Пространственность как сущностный коррелят глубины и направления определяется как синтаксический коррелят феноменов «однородность» и «неоднородность», называемый антисимметричностью. Антисимметричность как именование этого коррелята определяет интенцию в описании его как свойства текста. Поскольку корреляция глубины и направления определяет пространственный феномен, то описание и установление коррелята феноменов однородности и неоднородности в тексте образует возможность определить пространственный феномен в его синтаксической основе. Таким образом, описание антисимметричности как свойства текста образует синтаксическую основу феноменологии пространственности. Иными словами, феноменология пространственности в ее синтаксической основе образуется описанием свойства текста, определяемого как антисимметричность и являющегося феноменом пространственности в тексте.

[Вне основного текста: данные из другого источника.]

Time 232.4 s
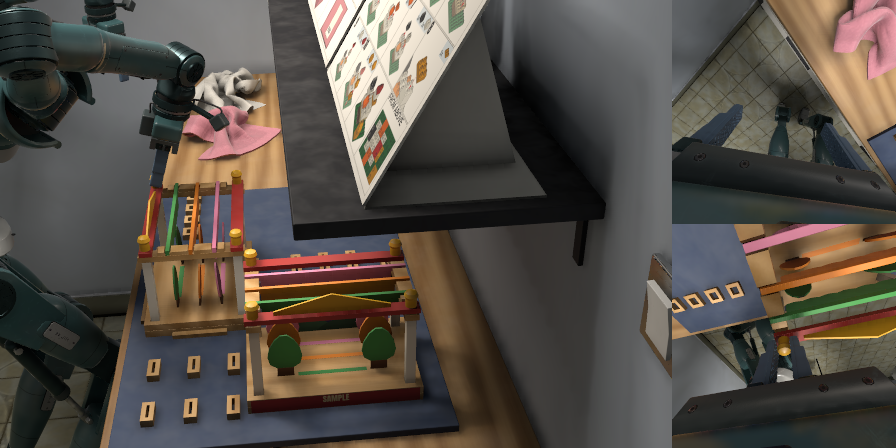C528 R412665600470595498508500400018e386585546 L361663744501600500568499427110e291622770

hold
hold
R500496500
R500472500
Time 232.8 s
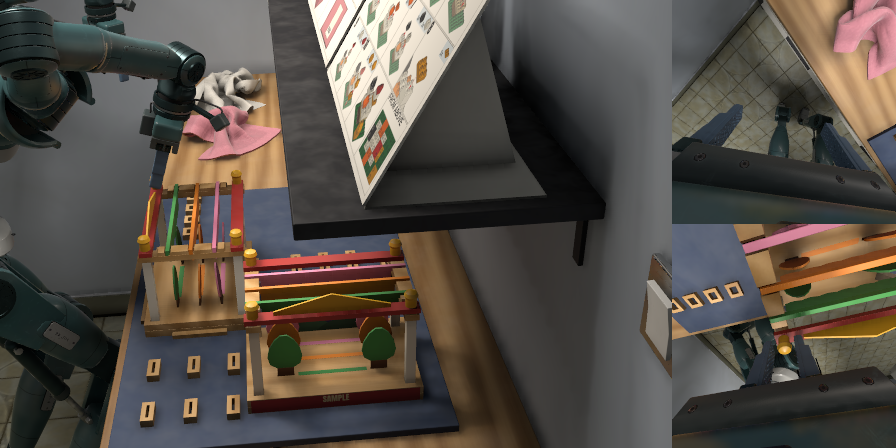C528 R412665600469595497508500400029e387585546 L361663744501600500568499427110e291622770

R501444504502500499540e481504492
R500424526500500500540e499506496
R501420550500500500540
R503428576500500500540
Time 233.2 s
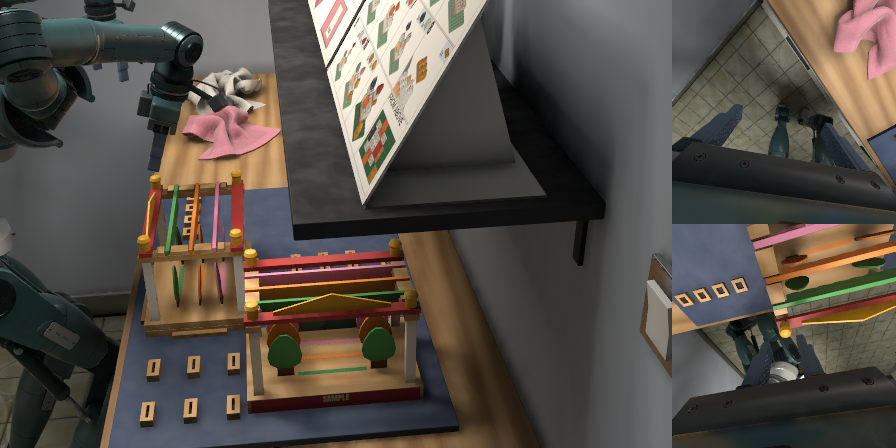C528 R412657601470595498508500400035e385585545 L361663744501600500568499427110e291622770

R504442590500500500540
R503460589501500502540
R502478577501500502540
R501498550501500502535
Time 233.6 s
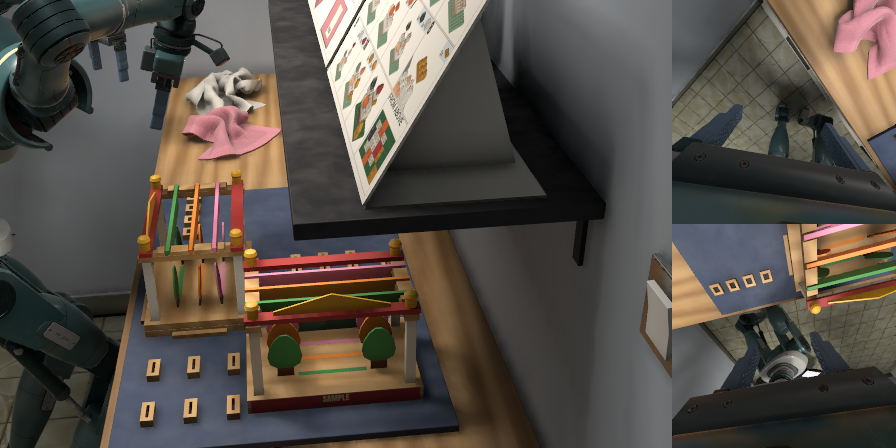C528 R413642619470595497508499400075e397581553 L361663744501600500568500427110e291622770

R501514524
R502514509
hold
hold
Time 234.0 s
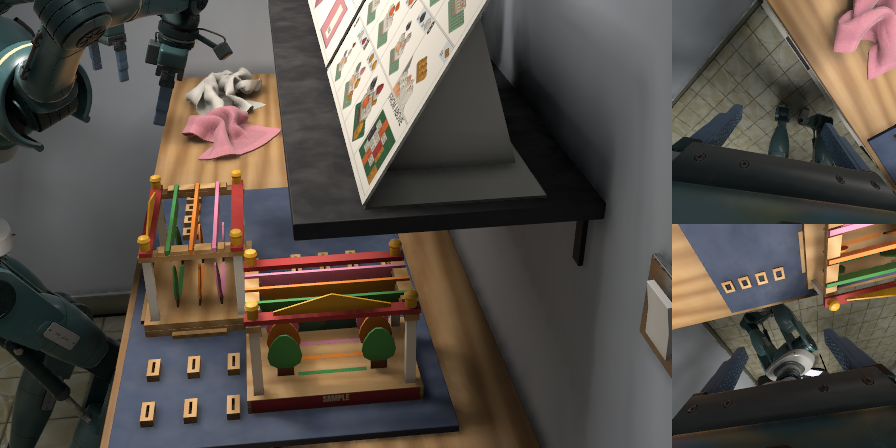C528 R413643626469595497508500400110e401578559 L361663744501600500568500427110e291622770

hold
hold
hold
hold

Итак, назовем основные тезисы, используемые в этой главе.
Общим компонентом образа является интермодальная структура.
Интермодальная структура образа является пространственным феноменом; т. е. интермодальная структура образа есть особое явление, в котором интермодальность как его качество и пространственность как принадлежность к пространству непротиворечиво совмещены.
Интермодальность пространственности, обуславливающая существование интермодальной структуры образа как особого явления, выражается в интермодальности глубины как аспекта пространственности.
Интермодальность глубины обусловлена пространственной сущностью (пространственностью), коррелирующей феномены глубины и направления, определение которой как пространственного феномена является проблемой феноменологии пространства.
Пространственный феномен (пространственность как феномен) определяется как коррелят феноменов однородности и неоднородности в синтаксическом соотношении, называемый антисимметричностью, который в качестве собственного феномена может быть описан как свойство языкового (вербального) текста.